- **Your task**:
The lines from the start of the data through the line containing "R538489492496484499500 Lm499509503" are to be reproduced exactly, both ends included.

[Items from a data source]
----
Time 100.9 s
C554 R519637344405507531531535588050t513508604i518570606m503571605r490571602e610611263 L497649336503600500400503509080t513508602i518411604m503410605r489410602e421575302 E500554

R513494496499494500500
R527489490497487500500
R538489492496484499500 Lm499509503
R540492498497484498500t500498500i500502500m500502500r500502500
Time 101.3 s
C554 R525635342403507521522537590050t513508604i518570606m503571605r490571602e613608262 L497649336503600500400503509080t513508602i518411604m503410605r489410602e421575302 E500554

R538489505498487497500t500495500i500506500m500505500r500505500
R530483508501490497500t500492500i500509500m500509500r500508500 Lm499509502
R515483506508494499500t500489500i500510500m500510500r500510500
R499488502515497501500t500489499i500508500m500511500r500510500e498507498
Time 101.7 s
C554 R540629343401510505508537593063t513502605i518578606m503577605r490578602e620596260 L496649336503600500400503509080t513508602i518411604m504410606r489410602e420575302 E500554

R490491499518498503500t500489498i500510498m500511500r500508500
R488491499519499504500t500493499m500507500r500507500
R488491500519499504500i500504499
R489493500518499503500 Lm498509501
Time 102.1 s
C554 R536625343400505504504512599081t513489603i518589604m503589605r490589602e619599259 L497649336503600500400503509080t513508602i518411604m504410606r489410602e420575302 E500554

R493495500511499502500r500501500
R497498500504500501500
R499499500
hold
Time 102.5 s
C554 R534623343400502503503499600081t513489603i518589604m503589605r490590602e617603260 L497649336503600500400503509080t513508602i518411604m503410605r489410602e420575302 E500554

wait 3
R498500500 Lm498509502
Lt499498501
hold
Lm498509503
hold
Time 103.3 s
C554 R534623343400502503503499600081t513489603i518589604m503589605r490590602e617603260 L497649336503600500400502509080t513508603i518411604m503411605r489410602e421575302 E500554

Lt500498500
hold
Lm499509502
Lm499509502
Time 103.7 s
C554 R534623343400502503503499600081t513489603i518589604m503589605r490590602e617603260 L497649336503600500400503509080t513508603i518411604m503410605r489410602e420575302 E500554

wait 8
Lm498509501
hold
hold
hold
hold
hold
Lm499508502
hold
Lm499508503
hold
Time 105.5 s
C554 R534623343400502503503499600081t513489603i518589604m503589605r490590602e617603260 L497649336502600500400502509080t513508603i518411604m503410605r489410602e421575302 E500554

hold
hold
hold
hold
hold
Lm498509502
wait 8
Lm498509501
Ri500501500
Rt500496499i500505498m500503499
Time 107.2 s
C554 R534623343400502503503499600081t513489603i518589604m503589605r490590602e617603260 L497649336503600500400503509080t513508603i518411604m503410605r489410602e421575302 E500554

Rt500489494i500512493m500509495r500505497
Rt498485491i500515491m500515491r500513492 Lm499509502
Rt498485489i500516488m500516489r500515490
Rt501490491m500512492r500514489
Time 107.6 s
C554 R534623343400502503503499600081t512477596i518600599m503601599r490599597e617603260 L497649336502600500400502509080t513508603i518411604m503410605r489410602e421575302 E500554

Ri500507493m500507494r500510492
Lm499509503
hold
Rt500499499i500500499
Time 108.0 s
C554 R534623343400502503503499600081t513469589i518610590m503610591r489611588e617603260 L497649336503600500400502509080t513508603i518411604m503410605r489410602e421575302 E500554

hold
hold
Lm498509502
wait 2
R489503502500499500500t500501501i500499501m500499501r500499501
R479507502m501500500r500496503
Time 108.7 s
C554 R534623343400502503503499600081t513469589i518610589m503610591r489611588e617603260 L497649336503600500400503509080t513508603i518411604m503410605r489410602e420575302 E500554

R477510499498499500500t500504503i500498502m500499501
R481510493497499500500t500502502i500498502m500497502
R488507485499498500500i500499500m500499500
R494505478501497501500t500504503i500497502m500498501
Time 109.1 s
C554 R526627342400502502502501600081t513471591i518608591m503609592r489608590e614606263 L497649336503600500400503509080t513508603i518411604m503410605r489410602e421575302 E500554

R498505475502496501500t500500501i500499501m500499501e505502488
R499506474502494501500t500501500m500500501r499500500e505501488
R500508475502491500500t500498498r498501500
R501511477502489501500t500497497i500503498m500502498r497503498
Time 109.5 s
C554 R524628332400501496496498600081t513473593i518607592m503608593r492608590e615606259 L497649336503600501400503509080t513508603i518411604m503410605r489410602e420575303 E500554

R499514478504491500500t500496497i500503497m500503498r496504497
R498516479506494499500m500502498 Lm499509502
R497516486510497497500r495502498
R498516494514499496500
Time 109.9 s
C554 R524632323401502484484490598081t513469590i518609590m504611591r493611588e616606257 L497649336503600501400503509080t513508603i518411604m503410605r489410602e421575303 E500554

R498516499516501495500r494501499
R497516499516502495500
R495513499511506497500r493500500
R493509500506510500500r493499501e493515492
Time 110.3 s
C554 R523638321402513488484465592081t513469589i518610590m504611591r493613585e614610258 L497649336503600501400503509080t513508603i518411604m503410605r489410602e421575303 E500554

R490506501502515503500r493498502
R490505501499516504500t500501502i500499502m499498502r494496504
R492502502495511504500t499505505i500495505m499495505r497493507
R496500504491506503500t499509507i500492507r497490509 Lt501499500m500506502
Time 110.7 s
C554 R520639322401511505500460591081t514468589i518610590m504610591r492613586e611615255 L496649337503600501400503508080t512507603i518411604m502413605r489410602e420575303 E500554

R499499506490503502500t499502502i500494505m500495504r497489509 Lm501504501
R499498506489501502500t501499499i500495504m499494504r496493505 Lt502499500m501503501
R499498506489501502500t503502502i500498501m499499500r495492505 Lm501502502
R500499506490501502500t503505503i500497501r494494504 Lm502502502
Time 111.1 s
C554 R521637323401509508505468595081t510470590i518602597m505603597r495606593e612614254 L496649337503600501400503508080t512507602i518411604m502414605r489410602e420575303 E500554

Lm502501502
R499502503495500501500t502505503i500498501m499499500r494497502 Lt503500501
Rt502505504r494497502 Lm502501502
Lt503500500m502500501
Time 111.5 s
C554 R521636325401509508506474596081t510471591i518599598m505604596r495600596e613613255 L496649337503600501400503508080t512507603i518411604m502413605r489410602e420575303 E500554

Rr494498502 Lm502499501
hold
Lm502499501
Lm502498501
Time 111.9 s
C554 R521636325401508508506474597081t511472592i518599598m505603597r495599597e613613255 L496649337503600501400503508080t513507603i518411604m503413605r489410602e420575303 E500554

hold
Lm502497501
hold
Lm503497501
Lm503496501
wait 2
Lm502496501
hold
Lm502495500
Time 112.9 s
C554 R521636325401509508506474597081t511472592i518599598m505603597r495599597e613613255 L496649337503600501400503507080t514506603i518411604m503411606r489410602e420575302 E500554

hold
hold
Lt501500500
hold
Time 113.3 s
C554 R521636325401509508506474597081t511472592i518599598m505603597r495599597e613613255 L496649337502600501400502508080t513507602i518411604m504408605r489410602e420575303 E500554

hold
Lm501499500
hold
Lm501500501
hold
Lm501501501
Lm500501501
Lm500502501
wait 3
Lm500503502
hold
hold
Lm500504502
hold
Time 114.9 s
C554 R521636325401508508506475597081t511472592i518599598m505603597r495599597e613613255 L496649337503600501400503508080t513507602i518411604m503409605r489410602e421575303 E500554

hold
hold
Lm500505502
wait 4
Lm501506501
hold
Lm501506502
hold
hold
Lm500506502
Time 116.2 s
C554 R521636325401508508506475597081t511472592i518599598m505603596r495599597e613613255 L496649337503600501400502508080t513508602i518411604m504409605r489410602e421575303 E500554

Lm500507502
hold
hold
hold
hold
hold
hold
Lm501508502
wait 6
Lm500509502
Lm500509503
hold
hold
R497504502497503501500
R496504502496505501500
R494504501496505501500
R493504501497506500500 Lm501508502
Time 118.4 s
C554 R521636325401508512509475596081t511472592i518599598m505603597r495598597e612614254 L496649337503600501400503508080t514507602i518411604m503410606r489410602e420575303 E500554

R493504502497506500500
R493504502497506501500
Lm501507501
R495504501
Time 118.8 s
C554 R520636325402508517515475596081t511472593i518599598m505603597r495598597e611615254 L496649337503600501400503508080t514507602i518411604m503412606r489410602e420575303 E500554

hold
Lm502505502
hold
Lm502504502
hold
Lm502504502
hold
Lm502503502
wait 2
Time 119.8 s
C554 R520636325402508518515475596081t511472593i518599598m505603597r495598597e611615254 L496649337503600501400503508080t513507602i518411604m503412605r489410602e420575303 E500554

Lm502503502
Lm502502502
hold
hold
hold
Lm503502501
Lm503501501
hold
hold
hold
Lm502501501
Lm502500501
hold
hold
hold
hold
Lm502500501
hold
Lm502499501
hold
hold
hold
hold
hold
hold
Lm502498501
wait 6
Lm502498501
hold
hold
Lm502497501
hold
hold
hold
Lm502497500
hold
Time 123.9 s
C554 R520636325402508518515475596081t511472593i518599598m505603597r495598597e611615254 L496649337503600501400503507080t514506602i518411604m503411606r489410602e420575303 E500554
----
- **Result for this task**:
Time 100.9 s
C554 R519637344405507531531535588050t513508604i518570606m503571605r490571602e610611263 L497649336503600500400503509080t513508602i518411604m503410605r489410602e421575302 E500554

R513494496499494500500
R527489490497487500500
R538489492496484499500 Lm499509503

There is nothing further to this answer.